Diplomatiquement, un ambassadeur a plusieurs fonctions dont celle de renforcement de la coopération aussi bien entre les deux Etats qu’entre les deux secteurs privés’’, analyse Excellence Zilkarnaïny Guèye. Les prévisions économiques peu engageantes expliquent la direction prise par le président Sall, en ce quinquennat débutant. Le début d’ébullition du front social, avec les enseignants demandant le respect des engagements préélectoraux sur une révision de leurs salaires, pousse les pouvoirs publics à donner les gages que tout le monde fait des efforts. ‘‘Il est primordial qu’on ne sente pas que certains se serrent la ceinture plus que d’autres’’, nous explique-t-on. Même si les dépenses de fonctionnement ont haussé et s’élèvent à 911 milliards de F Cfa (+1,7 %) pour la présente loi de finances rectificative, il est clair que l’Etat opte pour une respiration économique et une exécution de certains projets inscrits dans la loi initiale. A ce titre, ‘‘c’est inenvisageable de continuer à supporter certaines dépenses’’. Ces niches asséchées vont servir à renflouer les caisses.

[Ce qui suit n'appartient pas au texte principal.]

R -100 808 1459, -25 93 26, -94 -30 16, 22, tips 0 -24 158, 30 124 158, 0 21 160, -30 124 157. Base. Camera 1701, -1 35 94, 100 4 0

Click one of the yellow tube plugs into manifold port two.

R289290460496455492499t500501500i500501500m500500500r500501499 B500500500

D’ailleurs, cet autre diplomate, qui a requis l’anonymat, ne comprend pas qu’on ait mis autant de temps ‘‘à mettre un coup dans cette fourmilière noyautée par l’entrisme politique qui n’était là que pour profiter des franchises diplomatiques et consulaires’’. Il est d’avis, également, que les indemnités versées aux conjoints ou conjointes, louables sur le principe, doivent être révisées.
Renoncement
Par cette cure d’austérité, le Sénégal renonce clairement à développer une diplomatie d’influence et s’apprête à réduire sérieusement sa diplomatie économique. Résultat : seule la diplomatie politique sera valorisée. Les futurs ex-chefs de mission de ces bureaux économiques devraient être redéployés en tant que premiers secrétaires dans des ambassades, d’après les informations qu’on a obtenues. Dernière raison de se ‘‘féliciter’’ d’un tel dégraissage, Excellence Zilkarnaïny Guèye, fidèle à son analyse, est d’avis que ce poste superflu développait des risques de cumul de fonctions où les diplomates de formation étaient concurrencés et parfois même court-circuités par des non-diplomates. ‘‘Les bureaux économiques ont pris une telle ampleur qu’ils étaient pratiquement autonomes et traitaient directement avec d’autres ministères, alors que tous les agents des ambassades doivent traiter exclusivement avec le ministère des Affaires étrangères. Dans l’ensemble, c’est une bonne chose. Moi, j’ai été ministre conseiller à Washington ; je me suis occupé des affaires économiques pendant 5 ans. Puis, on a nommé un douanier à qui j’ai passé le relais, alors que chaque conseiller ou ministre conseiller qui travaille avec l’ambassadeur peut jouer ce rôle. La création des bureaux était un gaspillage’’, a-t-il conclu.